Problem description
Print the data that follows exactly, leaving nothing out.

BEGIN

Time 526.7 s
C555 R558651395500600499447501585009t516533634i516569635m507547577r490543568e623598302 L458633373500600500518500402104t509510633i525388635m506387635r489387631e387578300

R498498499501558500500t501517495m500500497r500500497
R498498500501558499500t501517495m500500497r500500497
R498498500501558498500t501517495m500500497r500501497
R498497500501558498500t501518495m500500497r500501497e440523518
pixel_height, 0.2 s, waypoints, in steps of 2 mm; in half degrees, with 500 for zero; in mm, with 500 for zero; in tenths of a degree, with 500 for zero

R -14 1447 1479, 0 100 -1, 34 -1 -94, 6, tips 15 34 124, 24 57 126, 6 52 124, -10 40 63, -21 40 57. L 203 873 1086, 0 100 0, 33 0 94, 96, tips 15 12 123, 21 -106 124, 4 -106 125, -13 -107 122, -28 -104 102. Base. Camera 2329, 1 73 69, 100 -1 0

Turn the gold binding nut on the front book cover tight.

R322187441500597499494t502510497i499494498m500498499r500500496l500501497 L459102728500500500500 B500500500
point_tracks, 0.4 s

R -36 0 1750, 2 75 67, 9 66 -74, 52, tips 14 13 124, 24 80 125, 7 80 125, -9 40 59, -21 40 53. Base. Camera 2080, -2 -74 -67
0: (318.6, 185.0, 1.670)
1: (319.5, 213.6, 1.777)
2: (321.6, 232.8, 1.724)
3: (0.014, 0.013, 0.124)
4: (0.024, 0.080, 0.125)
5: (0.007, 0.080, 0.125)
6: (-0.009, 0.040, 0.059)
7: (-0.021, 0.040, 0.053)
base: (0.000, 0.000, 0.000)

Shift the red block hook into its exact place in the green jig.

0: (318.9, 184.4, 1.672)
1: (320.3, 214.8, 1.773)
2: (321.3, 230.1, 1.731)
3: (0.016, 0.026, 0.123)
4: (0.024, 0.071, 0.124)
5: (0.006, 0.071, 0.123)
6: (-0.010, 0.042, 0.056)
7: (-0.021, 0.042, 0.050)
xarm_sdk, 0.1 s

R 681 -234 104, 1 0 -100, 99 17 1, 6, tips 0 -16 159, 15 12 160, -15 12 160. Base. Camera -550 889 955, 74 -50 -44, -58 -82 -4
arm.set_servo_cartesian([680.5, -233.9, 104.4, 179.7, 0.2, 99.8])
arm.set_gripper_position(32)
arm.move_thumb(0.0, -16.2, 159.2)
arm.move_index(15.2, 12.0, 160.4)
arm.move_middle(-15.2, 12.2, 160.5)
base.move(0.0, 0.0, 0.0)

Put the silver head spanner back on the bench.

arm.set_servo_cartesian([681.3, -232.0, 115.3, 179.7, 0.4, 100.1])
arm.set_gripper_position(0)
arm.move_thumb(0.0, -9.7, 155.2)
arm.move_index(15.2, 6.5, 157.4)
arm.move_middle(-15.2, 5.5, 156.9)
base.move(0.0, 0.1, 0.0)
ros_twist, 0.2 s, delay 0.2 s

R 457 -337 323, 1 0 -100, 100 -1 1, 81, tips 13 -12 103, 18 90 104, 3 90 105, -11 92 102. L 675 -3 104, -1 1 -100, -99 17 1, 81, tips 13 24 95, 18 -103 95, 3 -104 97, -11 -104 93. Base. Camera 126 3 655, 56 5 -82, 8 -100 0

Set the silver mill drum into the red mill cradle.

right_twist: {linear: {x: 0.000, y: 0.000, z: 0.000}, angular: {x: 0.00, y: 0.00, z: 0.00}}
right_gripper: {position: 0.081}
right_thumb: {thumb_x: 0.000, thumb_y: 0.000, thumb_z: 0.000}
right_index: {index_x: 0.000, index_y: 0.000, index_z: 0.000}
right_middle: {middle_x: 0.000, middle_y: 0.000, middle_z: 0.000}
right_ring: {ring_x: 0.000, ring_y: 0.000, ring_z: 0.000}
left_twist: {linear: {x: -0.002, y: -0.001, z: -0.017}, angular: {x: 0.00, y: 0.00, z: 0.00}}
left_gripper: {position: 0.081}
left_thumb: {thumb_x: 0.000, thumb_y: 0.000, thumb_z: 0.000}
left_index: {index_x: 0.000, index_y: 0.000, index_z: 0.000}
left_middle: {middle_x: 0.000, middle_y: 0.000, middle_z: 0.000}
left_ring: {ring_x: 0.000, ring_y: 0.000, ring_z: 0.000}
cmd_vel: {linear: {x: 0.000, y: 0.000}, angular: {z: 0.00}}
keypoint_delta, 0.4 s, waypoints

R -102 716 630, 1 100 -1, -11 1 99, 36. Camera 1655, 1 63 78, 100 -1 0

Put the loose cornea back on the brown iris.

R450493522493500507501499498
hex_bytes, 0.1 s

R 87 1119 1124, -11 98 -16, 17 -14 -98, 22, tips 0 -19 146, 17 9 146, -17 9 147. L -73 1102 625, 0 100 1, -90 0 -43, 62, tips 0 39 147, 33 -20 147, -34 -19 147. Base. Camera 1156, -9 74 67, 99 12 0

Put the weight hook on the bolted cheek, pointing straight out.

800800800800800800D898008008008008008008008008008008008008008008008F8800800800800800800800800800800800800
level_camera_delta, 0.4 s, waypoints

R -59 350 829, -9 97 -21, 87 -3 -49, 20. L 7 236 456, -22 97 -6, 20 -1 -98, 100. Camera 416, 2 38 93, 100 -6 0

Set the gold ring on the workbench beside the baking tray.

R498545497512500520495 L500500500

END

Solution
Time 526.7 s
C555 R558651395500600499447501585009t516533634i516569635m507547577r490543568e623598302 L458633373500600500518500402104t509510633i525388635m506387635r489387631e387578300

R498498499501558500500t501517495m500500497r500500497
R498498500501558499500t501517495m500500497r500500497
R498498500501558498500t501517495m500500497r500501497
R498497500501558498500t501518495m500500497r500501497e440523518
pixel_height, 0.2 s, waypoints, in steps of 2 mm; in half degrees, with 500 for zero; in mm, with 500 for zero; in tenths of a degree, with 500 for zero

R -14 1447 1479, 0 100 -1, 34 -1 -94, 6, tips 15 34 124, 24 57 126, 6 52 124, -10 40 63, -21 40 57. L 203 873 1086, 0 100 0, 33 0 94, 96, tips 15 12 123, 21 -106 124, 4 -106 125, -13 -107 122, -28 -104 102. Base. Camera 2329, 1 73 69, 100 -1 0

Turn the gold binding nut on the front book cover tight.

R322187441500597499494t502510497i499494498m500498499r500500496l500501497 L459102728500500500500 B500500500
point_tracks, 0.4 s

R -36 0 1750, 2 75 67, 9 66 -74, 52, tips 14 13 124, 24 80 125, 7 80 125, -9 40 59, -21 40 53. Base. Camera 2080, -2 -74 -67
0: (318.6, 185.0, 1.670)
1: (319.5, 213.6, 1.777)
2: (321.6, 232.8, 1.724)
3: (0.014, 0.013, 0.124)
4: (0.024, 0.080, 0.125)
5: (0.007, 0.080, 0.125)
6: (-0.009, 0.040, 0.059)
7: (-0.021, 0.040, 0.053)
base: (0.000, 0.000, 0.000)

Shift the red block hook into its exact place in the green jig.

0: (318.9, 184.4, 1.672)
1: (320.3, 214.8, 1.773)
2: (321.3, 230.1, 1.731)
3: (0.016, 0.026, 0.123)
4: (0.024, 0.071, 0.124)
5: (0.006, 0.071, 0.123)
6: (-0.010, 0.042, 0.056)
7: (-0.021, 0.042, 0.050)
xarm_sdk, 0.1 s

R 681 -234 104, 1 0 -100, 99 17 1, 6, tips 0 -16 159, 15 12 160, -15 12 160. Base. Camera -550 889 955, 74 -50 -44, -58 -82 -4
arm.set_servo_cartesian([680.5, -233.9, 104.4, 179.7, 0.2, 99.8])
arm.set_gripper_position(32)
arm.move_thumb(0.0, -16.2, 159.2)
arm.move_index(15.2, 12.0, 160.4)
arm.move_middle(-15.2, 12.2, 160.5)
base.move(0.0, 0.0, 0.0)

Put the silver head spanner back on the bench.

arm.set_servo_cartesian([681.3, -232.0, 115.3, 179.7, 0.4, 100.1])
arm.set_gripper_position(0)
arm.move_thumb(0.0, -9.7, 155.2)
arm.move_index(15.2, 6.5, 157.4)
arm.move_middle(-15.2, 5.5, 156.9)
base.move(0.0, 0.1, 0.0)
ros_twist, 0.2 s, delay 0.2 s

R 457 -337 323, 1 0 -100, 100 -1 1, 81, tips 13 -12 103, 18 90 104, 3 90 105, -11 92 102. L 675 -3 104, -1 1 -100, -99 17 1, 81, tips 13 24 95, 18 -103 95, 3 -104 97, -11 -104 93. Base. Camera 126 3 655, 56 5 -82, 8 -100 0

Set the silver mill drum into the red mill cradle.

right_twist: {linear: {x: 0.000, y: 0.000, z: 0.000}, angular: {x: 0.00, y: 0.00, z: 0.00}}
right_gripper: {position: 0.081}
right_thumb: {thumb_x: 0.000, thumb_y: 0.000, thumb_z: 0.000}
right_index: {index_x: 0.000, index_y: 0.000, index_z: 0.000}
right_middle: {middle_x: 0.000, middle_y: 0.000, middle_z: 0.000}
right_ring: {ring_x: 0.000, ring_y: 0.000, ring_z: 0.000}
left_twist: {linear: {x: -0.002, y: -0.001, z: -0.017}, angular: {x: 0.00, y: 0.00, z: 0.00}}
left_gripper: {position: 0.081}
left_thumb: {thumb_x: 0.000, thumb_y: 0.000, thumb_z: 0.000}
left_index: {index_x: 0.000, index_y: 0.000, index_z: 0.000}
left_middle: {middle_x: 0.000, middle_y: 0.000, middle_z: 0.000}
left_ring: {ring_x: 0.000, ring_y: 0.000, ring_z: 0.000}
cmd_vel: {linear: {x: 0.000, y: 0.000}, angular: {z: 0.00}}
keypoint_delta, 0.4 s, waypoints

R -102 716 630, 1 100 -1, -11 1 99, 36. Camera 1655, 1 63 78, 100 -1 0

Put the loose cornea back on the brown iris.

R450493522493500507501499498
hex_bytes, 0.1 s

R 87 1119 1124, -11 98 -16, 17 -14 -98, 22, tips 0 -19 146, 17 9 146, -17 9 147. L -73 1102 625, 0 100 1, -90 0 -43, 62, tips 0 39 147, 33 -20 147, -34 -19 147. Base. Camera 1156, -9 74 67, 99 12 0

Put the weight hook on the bolted cheek, pointing straight out.

800800800800800800D898008008008008008008008008008008008008008008008F8800800800800800800800800800800800800
level_camera_delta, 0.4 s, waypoints

R -59 350 829, -9 97 -21, 87 -3 -49, 20. L 7 236 456, -22 97 -6, 20 -1 -98, 100. Camera 416, 2 38 93, 100 -6 0

Set the gold ring on the workbench beside the baking tray.

R498545497512500520495 L500500500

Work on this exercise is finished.